If the temp. is 65 or below, just combine and let them sort it out.
tecumseh
10-05-2006, 06:54 AM
off with her head I say, no matter what the temperature. I would not randomly wager the life of a good queen for one that I had already determined was unacceptable.
there has been a number of treads and suggestions in regards to locating the queen. if you have a queen excluder nail this to the bottom of an empty box and lean same up aginist front side of hive with desirable queen. smoke both heavily. shake hive with less desirable queen thru queen excluder box. keep smokin' em heavily driving bee into new hive (desirable queen). keep watching the corners and edges of queen excluder box for the less desirable queen to show herself.
iddee
10-05-2006, 07:30 AM
>>off with her head I say, no matter what the temperature. I would not randomly wager the life of a good queen for one that I had already determined was unacceptable.<<
Tec, Hobie is a first year beek. She is combining a hive that has little population, yet still managed to store enough for winter, with a high population hive which could not gather enough to winter on. Now which is the "best" queen. The one that can't pruduce population, or the one that can't produce product?
This time of year I would not open the hives in cold weather long enough for a novice to find a queen for the first time in their life and chill the fall brood for the difference in queens.
The young bees hatching now are too important to the hive to chance killing them.
I would just let them choose and think about requeening in the spring.
Although, if the temps. are high, the one queen idea is desirable, and the experience for her would be good.
Take two frames and place in a box, take two more frames and place in another box, etc. Place an empty box on the hive stand. Now go through the two frame boxes.
jamiev
10-05-2006, 11:00 AM
Ross, If I understand your method correctly,what you are saying is divide the frames into more viewable segments so you can isolate the one with the queen faster and she will not likely have a chance to escape to the mass of bees to hide while you are looking?

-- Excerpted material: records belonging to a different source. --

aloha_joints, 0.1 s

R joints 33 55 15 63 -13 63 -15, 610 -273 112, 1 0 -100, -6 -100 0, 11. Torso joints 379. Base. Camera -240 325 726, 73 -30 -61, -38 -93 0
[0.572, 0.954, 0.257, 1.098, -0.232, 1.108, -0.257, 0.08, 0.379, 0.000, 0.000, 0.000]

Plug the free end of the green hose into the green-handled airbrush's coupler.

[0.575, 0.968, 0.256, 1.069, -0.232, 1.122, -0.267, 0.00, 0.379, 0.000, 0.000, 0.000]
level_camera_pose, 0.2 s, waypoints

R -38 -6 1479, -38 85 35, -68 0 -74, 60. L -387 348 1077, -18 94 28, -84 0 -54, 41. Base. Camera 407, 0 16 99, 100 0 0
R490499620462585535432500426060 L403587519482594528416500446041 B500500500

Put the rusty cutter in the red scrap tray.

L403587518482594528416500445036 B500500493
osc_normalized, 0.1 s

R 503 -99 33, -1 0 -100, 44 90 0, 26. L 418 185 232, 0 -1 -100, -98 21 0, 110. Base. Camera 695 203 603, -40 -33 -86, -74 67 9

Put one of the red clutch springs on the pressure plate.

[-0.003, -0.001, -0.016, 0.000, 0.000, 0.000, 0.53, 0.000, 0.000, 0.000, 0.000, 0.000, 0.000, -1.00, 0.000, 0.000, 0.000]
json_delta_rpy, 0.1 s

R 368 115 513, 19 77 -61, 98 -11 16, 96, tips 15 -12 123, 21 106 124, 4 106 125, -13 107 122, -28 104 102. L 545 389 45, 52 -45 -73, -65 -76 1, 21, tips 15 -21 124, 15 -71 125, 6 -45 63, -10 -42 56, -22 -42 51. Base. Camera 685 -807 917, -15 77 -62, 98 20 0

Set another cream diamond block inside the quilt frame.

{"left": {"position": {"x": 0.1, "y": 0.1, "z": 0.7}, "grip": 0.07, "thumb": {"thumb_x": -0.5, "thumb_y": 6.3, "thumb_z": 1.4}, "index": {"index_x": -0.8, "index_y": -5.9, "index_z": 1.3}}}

I may try that next spring
tecumseh
10-06-2006, 03:53 AM
thanks for the added information iddee. still if I had a queen that I had predetermined was unacceptable I would not randomly throw the two together and wish and hope luck is on my side. at this location a hive that cannot produce bees is certain to be consumed by moth and shb in a short while. a hive that produces product without bees is definitely waning since the additional store simply suggest that the are not consuming that much via brood rearing.
Another option would be a paper combine with a queen excluder in between queens. often time I find both queens will begin laying at an acceptable rate when the population is leveled. if you place the weaker queen on top and keep rotating the brood down, when the air temp falls to the tight clustering level the old queen will be left topside to freeze.
Hobie
10-06-2006, 06:59 AM
Well, I actually did find the queen in the weaker hive as I was shaking the bees from the upper super into the lower super. However, I was not quick enough and she vanished between the frames and I did not want to cause any more disturbance before I put them in my car. (Note: not pick-up truck!) When I got them home, I looked through the frames... twice... but could not find her. There were lots of drones, so this one may be a drone layer.
By this time my bee yard was a veritable tornado of confused and angry bees from my first hive (which I moved), robbing bees from the wild colony (because I pulled some nearly empty frames out of the first hive and replaced with full frames from the new colony, and they found the partials), and more confused and angry bees from the new colony. So I put down newspaper, hoisted the new colony onto the old, and left.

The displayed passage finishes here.